High dose steroid therapy is a major risk factor. Several studies have demonstrated a higher cumulative dose as well as higher mean daily dose of prednisolone in SLE patients before diagnosis of tuberculosis. One study suggested that for each gram dose of prednisolone, there is a 23% increment in the chance of acquiring tuberculosis [2]. To more convincingly prove the role of steroids in increasing the risk of tuberculosis, the effect of cortisol on the immune response to Mycobacterium tuberculous antigens was studiedin vitro [8]. It demonstrated that cortisol, within physiological range can inhibit the mycobacterial antigen-driven proliferation of cells as well as production of interferon-gamma, signifying that endogenous levels of cortisol may contribute to the decreased lymphoid cell response to mycobacterium antigens [2, 8].

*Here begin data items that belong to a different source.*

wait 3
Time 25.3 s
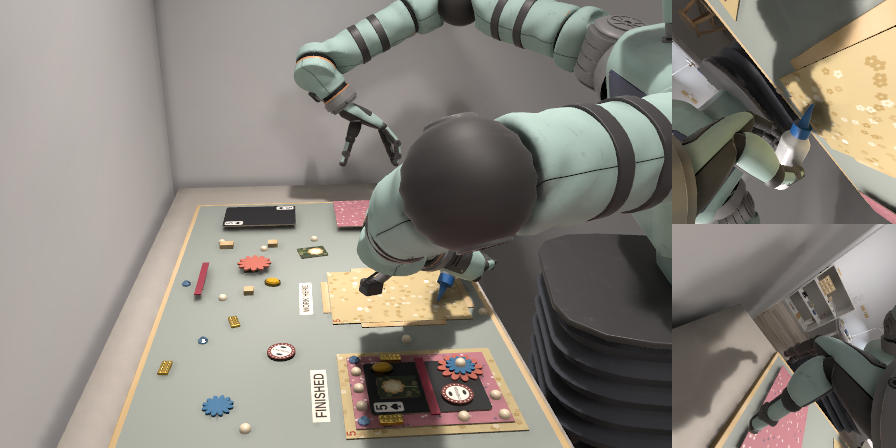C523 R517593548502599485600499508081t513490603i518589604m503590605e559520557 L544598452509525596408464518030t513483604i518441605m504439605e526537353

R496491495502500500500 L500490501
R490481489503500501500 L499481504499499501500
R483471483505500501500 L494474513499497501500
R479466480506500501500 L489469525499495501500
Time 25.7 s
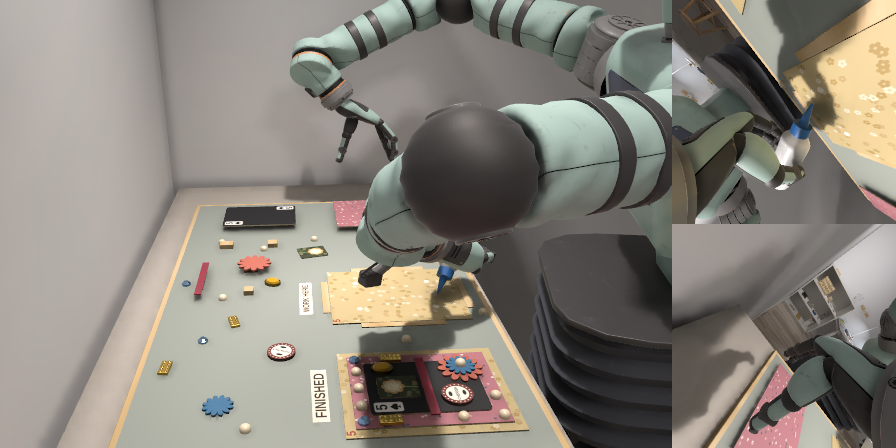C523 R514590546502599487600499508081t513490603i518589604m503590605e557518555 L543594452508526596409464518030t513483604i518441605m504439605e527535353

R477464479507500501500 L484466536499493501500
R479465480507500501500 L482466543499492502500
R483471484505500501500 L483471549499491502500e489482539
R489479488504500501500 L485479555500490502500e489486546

On the other hand, a growing body of literature supports the pivotal role of infections in the induction or exacerbation of SLE [9]. A high index of suspicion is required to diagnose tuberculosis especially in endemic areas. Studies revealed that the period between tuberculosis onset and diagnosis may vary from 1 month to 1 year as it often mimics SLE flares [10].

In a retrospective study done by Victorio et al. of 390 patients with SLE from Philippines, 13.8% had active tuberculosis and 75% had pulmonary involvement. This study also reported that patients with disseminated infection had a higher lupus disease activity index regardless of the corticosteroid doses they received at the time of diagnosis [11].

Priscilla et al.[12] reported fatal outcomes in four patients with juvenile SLE and miliary tuberculosis.

In conclusion SLE patients with miliary tuberculosis have high mortality. Our case report reinforces the need of formal guidelines for co-management of active tuberculosis in SLE patients with flares and on immunosuppressant therapy. As tuberculosis symptoms mimic SLE and tuberculosis causes flares of SLE, regular monitoring of these patients for active tuberculosis in endemic areas is necessary to treat infection in the initial stage before dissemination due to increase dosage of immunosuppressant. Additionally, this case report will help in future to establish guidelines as we treat both diseases simultaneously with a risk of poor outcome.